I don't believe KerryCore really has worked, and I have been very critical that it has fallen sort of what it can do.

Jon

Posted by: Jon Garfunkel at April 29, 2004 9:45 PM

The original study on how this all works was written in 1996:

http://www.rand.org/publications/MR/MR789/

The title is "The Advent of Netwar"

It draws much of its insight from the work of Luther Gerlach and Marlene Hine, who investigated movement networks in the late 1960s.

You can read about how the Netwar principle was applied by the WTO protesters in Seattle in:

http://www.rand.org/publications/MR/MR1382/MR1382.ch7.pdf

The title is "Netwar in the Emerald City"

Your tax dollars at work, use them wisely.

Posted by: Warbaby at May 2, 2004 12:04 PM

I'm working in the SF Bay area and I've seen three sets of groups working independantly through meet-ups Democrats, Kerry Campaign, and DFA (Dean people). We do need a way to co-ordinate with each other better. I was thinking we could start with a master calendar of activities and events. Can anyone recommend an on-line tool for this?

I agree with the need for the development of writers, spokespeople, facilitators, hosts, coordinators, and captains.

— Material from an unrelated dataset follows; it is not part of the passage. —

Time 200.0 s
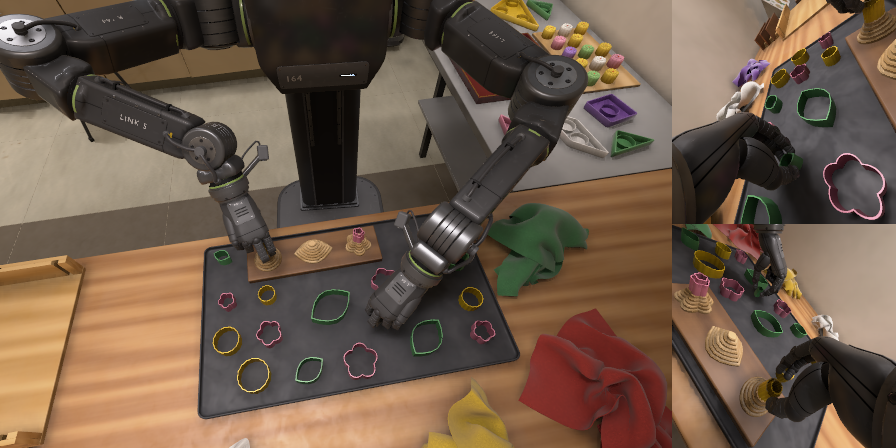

I think the way to manage the volume of people who want to get involved is to give them the opportunity to take on a role that is needed and fits with the level of time and energy they want to contribute. By getting folks involved in a meaningful way, I think they'd be happy to leave the P2P communications to their captains, as long as the captains are trained to ensure people feel their voices are being heard.

Regards,

KMF
kmflores@sbcglobal.net

Posted by: K. Flores at May 25, 2004 1:33 AM

What army models may be used in general? And what are the disadvantages of the Roman Army model?